Russian Foreign Minister Sergei Lavrov accuses West of interfering in Belarus

WION Web Team
Moscow, Russia Published: Nov 26, 2020, 07.24 PM(IST)

Lavrov meets Lukashenko Photograph:( Reuters )

Story highlights

It comes as Lavrov met strongman leader Lukashenko who has faced months of protests over his disputed re-election

Russian Foreign Minister Sergei Lavrov accused the West of meddling in Belarus and pledged support to embattled President Lukashenko.

It comes as Lavrov met strongman leader Lukashenko who has faced months of protests over his disputed re-election.

Lavrov sent regards from President Vladimir Putin who bestowed a $1.5 billion loan on Belarus earlier in September in a gesture of support for Lukashenko. Russia is a traditional ally of Belarus.

Sergei Lavrov held talks with Lukashenko and other top officials in the capital Minsk, in the latest show of Russia's support for authorities in its ex-Soviet neighbour.

Thousands of protesters demanding Lukashenko's resignation have taken to the streets of Minsk every weekend since an August 9 election that saw the 66-year-old claim a sixth term in office. 

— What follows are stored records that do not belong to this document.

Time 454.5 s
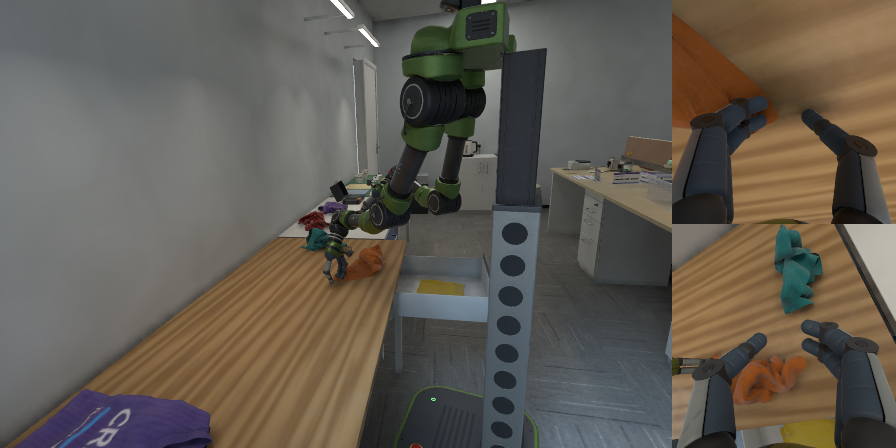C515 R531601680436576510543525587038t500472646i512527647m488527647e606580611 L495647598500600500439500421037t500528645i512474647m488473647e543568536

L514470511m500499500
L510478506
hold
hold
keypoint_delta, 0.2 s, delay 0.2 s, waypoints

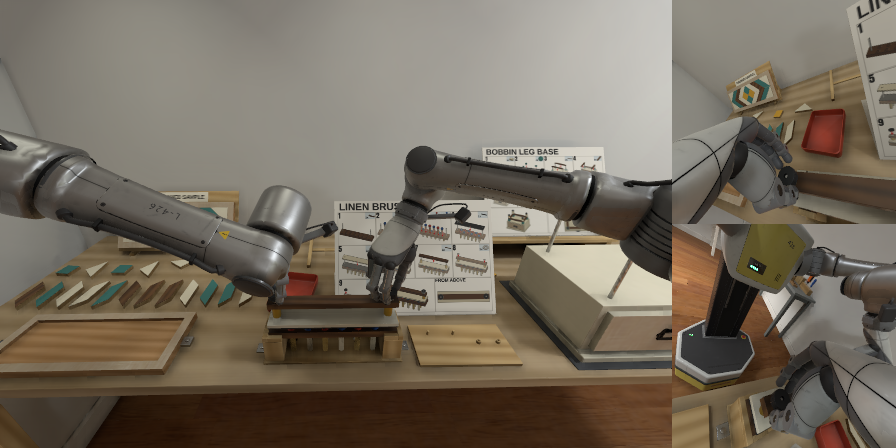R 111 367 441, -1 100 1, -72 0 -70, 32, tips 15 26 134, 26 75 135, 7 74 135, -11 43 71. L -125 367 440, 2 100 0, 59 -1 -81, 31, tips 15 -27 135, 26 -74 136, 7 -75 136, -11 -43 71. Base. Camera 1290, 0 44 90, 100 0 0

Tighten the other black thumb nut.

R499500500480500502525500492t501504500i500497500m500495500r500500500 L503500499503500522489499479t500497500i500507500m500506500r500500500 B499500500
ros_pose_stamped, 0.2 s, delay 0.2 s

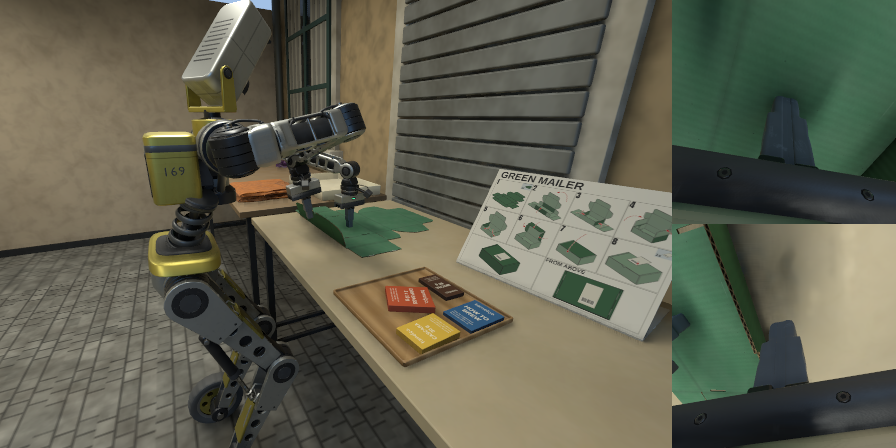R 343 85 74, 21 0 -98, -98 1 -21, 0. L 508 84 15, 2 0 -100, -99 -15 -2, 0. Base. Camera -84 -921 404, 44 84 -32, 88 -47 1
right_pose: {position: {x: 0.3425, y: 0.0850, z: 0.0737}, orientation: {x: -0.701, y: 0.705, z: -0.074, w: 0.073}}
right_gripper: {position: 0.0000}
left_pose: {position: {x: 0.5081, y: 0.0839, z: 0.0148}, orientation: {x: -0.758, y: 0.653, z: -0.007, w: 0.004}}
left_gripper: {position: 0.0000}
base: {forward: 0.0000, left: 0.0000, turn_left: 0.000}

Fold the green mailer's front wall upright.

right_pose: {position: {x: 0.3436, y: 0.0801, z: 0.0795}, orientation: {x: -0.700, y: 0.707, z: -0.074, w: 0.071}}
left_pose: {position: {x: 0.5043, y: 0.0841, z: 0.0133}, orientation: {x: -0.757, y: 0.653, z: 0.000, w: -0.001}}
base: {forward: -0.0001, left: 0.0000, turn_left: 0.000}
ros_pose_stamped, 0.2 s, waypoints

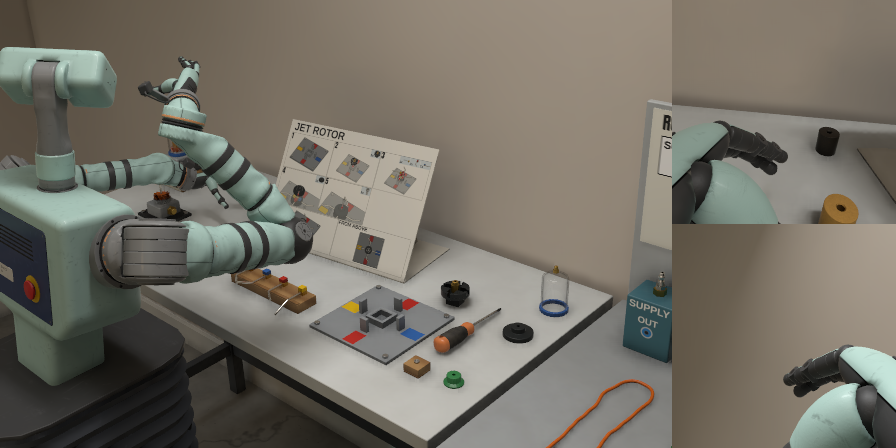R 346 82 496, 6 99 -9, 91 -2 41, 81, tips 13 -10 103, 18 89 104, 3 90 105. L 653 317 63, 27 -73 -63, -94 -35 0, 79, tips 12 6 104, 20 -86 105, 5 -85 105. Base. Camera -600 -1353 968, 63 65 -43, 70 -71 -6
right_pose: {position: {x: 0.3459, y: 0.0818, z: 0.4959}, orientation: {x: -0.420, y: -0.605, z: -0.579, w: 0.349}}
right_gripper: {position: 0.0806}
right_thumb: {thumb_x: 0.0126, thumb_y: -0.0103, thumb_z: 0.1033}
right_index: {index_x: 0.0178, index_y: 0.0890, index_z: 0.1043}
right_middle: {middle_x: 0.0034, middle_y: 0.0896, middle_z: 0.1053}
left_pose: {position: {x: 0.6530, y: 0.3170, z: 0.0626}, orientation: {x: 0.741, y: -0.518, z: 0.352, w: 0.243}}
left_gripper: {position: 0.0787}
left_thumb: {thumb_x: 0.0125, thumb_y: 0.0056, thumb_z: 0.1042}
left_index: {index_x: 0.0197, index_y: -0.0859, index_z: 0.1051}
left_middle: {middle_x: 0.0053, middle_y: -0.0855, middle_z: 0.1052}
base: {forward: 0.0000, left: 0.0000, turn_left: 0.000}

Also read: Belarus's Lukashenko and son put on sanctions list of European Union

Protesters believe political novice Svetlana Tikhanovskaya, 38, who took her jailed husband's place in the presidential race, was the true winner.

Moscow has continued to back Lukashenko since the protests erupted, with several meetings between senior officials from both sides in recent months.

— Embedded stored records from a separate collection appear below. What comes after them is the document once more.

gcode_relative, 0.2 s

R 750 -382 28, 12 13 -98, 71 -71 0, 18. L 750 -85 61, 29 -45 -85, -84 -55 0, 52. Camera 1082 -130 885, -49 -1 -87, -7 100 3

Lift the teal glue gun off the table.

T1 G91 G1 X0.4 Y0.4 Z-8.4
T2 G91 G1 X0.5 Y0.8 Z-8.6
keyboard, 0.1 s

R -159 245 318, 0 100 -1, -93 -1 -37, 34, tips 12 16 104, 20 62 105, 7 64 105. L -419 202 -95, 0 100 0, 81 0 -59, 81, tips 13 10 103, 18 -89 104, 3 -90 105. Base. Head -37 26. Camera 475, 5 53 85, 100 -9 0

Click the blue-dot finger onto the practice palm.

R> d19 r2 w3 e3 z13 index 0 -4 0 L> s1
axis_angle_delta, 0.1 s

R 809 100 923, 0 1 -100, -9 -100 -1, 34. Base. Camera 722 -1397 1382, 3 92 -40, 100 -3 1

Speaking at a press conference with his Belarusian counterpart Vladimir Makei, Lavrov accused the United States and several European countries of "gross interference" in the domestic affairs of Belarus.

"The wise Belarusian people are able to sort themselves out without any outside prompting and intrusive offers of unsolicited mediation," Lavrov said.

Lukashenko has accused Western countries of orchestrating the demonstrations and conspiring to have him removed after 26 years in power. 

Lavrov said the West is "using dirty methods of so-called colour revolutions, including manipulating public opinion, supporting forces that are openly anti-government and promoting their radicalisation".

Several Western leaders have refused to recognise the results of the election and voiced support for Tikhanovskaya, who fled to EU member Lithuania shortly after the vote. 

The European Union has slapped sanctions on Lukashenko and a number of his allies citing election rigging and a violent police crackdown on demonstrators. 

Belarus police detained thousands of protesters in the first days of the demonstrations, with many reporting torture and abuse in custody. 

They have continued to regularly arrest demonstrators and opposition figures, and several people have died during the protests.